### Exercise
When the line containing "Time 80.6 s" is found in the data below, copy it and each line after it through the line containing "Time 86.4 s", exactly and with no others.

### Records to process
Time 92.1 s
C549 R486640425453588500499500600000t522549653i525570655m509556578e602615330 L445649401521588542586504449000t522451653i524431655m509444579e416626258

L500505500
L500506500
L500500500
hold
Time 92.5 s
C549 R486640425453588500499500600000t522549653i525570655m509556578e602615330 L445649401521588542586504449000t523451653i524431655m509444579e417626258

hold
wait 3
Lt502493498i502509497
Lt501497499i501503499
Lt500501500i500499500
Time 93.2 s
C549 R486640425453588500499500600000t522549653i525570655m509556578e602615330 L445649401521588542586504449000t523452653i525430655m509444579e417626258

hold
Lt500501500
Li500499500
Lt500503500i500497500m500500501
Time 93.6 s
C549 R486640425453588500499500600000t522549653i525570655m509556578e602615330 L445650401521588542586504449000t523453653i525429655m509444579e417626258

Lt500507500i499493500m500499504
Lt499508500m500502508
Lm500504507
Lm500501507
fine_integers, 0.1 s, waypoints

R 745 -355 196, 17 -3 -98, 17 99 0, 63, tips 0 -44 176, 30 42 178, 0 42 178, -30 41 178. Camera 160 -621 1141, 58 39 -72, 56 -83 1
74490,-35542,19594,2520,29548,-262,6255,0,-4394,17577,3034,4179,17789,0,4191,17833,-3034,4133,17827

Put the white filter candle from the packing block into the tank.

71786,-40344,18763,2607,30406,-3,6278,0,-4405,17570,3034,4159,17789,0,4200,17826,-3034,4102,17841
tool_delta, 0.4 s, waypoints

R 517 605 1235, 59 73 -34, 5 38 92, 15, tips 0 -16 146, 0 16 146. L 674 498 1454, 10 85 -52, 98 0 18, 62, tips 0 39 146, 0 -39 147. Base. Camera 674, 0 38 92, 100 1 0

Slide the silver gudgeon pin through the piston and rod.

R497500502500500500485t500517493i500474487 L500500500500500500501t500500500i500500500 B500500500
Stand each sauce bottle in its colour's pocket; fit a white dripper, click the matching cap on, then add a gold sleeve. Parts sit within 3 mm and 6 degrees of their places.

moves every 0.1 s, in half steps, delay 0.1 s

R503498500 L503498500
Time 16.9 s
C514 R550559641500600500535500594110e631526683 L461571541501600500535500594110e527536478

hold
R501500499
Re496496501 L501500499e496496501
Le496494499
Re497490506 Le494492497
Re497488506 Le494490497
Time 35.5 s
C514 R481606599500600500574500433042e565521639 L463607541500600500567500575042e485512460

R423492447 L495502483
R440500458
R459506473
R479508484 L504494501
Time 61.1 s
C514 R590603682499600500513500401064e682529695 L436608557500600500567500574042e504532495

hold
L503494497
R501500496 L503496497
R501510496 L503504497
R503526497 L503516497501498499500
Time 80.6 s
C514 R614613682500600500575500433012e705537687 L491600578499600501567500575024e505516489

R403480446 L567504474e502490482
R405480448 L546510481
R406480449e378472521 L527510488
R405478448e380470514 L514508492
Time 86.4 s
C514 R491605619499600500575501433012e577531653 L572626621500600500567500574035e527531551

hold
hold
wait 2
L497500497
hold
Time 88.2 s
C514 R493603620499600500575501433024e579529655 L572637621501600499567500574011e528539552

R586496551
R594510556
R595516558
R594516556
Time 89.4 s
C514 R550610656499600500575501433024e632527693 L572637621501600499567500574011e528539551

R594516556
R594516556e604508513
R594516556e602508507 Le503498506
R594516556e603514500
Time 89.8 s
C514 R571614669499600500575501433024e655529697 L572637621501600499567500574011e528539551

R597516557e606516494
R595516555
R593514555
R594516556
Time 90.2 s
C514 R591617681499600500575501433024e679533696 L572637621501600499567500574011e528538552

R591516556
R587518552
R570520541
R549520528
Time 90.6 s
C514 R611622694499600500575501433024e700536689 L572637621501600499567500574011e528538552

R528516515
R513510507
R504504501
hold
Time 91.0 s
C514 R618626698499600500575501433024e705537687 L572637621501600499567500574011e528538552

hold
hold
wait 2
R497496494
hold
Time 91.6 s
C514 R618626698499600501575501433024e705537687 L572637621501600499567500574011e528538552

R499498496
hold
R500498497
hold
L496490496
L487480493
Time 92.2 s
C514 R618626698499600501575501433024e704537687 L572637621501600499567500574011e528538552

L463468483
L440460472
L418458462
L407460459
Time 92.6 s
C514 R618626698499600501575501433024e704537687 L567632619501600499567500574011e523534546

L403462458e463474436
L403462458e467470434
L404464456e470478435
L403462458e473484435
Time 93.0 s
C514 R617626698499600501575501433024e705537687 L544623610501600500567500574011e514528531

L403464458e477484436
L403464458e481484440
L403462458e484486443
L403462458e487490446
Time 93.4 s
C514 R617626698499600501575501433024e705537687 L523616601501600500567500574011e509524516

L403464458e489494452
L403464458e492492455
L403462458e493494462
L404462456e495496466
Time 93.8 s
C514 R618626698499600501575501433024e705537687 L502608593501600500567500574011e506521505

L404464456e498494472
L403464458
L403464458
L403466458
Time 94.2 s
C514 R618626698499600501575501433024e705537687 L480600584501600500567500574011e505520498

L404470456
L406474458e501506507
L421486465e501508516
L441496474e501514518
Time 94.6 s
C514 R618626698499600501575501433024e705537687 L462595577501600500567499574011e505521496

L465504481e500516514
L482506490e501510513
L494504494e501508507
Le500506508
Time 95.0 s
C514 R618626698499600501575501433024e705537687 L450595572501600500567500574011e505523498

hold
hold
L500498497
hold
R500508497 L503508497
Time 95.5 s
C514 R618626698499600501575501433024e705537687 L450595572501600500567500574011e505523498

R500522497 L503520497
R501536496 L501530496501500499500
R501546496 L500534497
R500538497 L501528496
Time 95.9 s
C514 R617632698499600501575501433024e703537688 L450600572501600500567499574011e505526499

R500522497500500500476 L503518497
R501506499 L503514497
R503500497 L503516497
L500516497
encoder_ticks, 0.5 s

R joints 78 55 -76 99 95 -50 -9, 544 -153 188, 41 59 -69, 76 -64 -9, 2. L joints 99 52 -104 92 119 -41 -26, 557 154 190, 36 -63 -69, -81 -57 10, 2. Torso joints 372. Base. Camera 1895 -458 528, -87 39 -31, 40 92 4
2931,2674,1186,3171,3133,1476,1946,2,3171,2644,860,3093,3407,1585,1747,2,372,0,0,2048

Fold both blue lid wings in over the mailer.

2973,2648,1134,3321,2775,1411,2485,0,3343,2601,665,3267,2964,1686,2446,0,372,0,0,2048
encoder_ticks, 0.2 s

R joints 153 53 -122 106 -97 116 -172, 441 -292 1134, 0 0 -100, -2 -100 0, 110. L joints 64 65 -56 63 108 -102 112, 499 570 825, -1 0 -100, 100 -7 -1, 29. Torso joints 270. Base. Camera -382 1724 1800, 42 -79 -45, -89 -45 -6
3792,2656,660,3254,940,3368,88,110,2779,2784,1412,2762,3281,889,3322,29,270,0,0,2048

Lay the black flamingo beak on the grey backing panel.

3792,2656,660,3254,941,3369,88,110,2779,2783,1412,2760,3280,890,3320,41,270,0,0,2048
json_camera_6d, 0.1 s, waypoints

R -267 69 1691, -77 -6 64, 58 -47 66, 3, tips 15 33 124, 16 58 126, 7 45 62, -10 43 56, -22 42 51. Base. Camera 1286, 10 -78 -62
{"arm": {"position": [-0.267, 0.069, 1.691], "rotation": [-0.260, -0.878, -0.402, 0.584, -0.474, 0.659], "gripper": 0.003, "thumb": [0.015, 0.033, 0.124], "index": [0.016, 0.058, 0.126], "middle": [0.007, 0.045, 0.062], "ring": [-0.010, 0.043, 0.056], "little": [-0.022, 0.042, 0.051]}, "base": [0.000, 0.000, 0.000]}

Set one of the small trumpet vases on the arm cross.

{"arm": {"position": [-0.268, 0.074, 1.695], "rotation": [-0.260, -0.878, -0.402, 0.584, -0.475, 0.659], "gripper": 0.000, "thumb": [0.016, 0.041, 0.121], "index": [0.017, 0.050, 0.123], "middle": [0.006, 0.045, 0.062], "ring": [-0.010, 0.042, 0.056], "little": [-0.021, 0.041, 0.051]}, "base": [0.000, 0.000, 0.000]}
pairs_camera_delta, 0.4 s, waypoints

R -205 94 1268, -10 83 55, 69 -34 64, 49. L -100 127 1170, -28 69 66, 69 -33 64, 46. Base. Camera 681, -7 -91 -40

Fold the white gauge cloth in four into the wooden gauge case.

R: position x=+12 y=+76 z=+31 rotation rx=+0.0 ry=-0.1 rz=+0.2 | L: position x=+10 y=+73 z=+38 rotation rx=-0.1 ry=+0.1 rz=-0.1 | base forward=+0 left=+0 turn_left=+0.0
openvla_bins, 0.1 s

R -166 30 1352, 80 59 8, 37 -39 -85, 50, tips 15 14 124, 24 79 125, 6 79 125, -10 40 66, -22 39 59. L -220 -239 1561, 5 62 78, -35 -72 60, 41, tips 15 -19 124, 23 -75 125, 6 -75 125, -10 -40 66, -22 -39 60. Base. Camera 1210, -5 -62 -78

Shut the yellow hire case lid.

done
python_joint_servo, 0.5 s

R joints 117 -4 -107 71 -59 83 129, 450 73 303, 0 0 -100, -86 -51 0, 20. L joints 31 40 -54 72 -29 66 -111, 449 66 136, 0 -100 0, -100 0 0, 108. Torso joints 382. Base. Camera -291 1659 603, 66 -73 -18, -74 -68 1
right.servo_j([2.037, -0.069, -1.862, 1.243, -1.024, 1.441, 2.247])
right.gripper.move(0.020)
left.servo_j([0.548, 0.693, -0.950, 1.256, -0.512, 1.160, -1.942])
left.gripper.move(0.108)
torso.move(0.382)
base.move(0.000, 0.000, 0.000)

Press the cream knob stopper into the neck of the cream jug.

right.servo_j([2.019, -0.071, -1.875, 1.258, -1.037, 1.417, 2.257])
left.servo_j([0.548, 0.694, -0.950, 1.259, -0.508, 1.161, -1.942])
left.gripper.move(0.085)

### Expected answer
Time 80.6 s
C514 R614613682500600500575500433012e705537687 L491600578499600501567500575024e505516489

R403480446 L567504474e502490482
R405480448 L546510481
R406480449e378472521 L527510488
R405478448e380470514 L514508492
Time 86.4 s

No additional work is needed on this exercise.